The ACA builds on a 2008 parity law that extended substance abuse treatment benefits only in group insurance nationally, and state laws range in their requirements and limits on the number of visits or prior authorizations health plans can use. In some states that already have parity laws, treatment rates could increase as the ACA replaces looser mandates with requirements for comprehensive benefits.

The Department of Health and Human Services estimates that about 25 percent of the nation's 48 million uninsured have some type of mental illness or substance abuse disorder in need of treatment, and of course lifelong drug and alcohol abuse can lead to cascading and costly health problems later in life and shorten life expectancy.

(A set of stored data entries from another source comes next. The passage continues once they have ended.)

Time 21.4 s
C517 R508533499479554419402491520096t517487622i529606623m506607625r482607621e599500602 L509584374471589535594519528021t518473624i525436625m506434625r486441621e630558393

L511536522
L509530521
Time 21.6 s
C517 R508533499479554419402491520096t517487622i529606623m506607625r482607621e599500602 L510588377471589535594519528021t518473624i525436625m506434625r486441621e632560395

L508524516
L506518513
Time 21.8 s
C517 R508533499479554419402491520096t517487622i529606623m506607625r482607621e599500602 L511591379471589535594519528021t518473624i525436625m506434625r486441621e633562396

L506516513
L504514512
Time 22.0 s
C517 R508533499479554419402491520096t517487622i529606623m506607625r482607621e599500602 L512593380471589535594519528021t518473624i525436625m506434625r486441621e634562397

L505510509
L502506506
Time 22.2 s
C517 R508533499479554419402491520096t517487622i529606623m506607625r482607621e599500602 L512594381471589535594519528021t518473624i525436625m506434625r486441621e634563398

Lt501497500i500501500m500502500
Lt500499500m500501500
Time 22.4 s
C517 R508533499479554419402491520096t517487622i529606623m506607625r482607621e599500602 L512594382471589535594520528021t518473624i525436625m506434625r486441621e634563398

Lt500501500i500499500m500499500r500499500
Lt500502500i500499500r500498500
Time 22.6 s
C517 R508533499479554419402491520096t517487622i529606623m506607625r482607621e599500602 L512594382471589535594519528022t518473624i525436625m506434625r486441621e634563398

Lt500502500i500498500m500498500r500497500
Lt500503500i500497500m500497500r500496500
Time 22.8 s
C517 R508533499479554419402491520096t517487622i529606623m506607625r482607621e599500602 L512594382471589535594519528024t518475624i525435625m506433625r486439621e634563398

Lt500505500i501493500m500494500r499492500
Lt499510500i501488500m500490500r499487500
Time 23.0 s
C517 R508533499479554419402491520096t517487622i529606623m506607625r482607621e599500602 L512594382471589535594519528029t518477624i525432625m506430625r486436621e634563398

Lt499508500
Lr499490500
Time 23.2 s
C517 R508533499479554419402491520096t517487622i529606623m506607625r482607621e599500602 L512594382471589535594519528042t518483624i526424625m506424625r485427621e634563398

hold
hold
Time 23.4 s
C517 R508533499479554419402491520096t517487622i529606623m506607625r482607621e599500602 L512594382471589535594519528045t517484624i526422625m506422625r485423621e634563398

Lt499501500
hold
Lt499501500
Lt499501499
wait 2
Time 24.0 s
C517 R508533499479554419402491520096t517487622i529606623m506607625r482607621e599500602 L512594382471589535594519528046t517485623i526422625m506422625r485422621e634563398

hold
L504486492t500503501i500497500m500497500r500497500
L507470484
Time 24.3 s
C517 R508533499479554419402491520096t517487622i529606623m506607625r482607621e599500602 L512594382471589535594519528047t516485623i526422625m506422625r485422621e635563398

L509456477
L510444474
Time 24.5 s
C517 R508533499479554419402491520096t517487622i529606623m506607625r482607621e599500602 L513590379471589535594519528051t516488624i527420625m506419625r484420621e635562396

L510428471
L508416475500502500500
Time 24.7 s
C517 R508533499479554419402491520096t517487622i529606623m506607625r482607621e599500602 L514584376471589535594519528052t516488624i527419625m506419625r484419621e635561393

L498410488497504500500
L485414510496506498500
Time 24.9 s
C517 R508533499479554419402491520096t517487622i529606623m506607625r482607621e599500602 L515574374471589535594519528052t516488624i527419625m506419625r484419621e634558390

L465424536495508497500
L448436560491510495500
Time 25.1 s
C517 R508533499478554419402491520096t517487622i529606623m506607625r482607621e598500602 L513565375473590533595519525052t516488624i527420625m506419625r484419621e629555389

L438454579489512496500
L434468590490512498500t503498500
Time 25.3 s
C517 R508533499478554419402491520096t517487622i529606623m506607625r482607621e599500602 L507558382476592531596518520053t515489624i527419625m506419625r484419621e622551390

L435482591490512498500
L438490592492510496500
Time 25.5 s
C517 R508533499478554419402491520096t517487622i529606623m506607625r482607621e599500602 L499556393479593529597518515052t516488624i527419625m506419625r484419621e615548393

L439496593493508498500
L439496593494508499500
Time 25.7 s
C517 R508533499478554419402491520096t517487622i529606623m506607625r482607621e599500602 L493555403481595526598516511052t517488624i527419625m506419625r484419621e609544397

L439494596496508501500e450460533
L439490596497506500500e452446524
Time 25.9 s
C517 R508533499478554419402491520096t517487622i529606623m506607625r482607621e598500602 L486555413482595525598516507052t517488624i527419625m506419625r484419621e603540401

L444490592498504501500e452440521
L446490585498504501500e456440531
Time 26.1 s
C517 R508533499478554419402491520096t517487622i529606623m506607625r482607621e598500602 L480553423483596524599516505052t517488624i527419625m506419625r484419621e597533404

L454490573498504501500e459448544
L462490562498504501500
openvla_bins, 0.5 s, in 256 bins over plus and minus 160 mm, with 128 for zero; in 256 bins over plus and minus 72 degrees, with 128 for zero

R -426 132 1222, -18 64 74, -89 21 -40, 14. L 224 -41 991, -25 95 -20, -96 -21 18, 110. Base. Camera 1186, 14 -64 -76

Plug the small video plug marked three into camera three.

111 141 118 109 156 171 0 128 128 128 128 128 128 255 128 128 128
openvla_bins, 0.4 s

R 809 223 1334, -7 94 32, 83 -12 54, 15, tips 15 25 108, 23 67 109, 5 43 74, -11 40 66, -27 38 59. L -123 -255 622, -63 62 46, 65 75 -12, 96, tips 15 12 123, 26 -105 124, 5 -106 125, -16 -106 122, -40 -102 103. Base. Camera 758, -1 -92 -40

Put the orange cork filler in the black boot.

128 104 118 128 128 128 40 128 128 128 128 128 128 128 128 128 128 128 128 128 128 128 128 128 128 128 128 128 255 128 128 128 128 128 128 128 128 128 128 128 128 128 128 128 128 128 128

Insurers in several large states that have had limited mental health parity laws can probably expect to see an increase in demand for both behavioral and substance abuse treatment when the ACA's rules take effect in 2014, including in Florida, New Jersey, Ohio, Pennsylvania and Texas.

The behavioral health treatment industry is growing as well. The Bureau of Labor and Statistics projects a more than 20 percent growth rate through 2018 for mental health and substance abuse counselors. Behavioral health providers, primary care doctors and insurers will also have contend with potentially ambiguous and complex issues related to treatment for overeating and technology and internet addiction.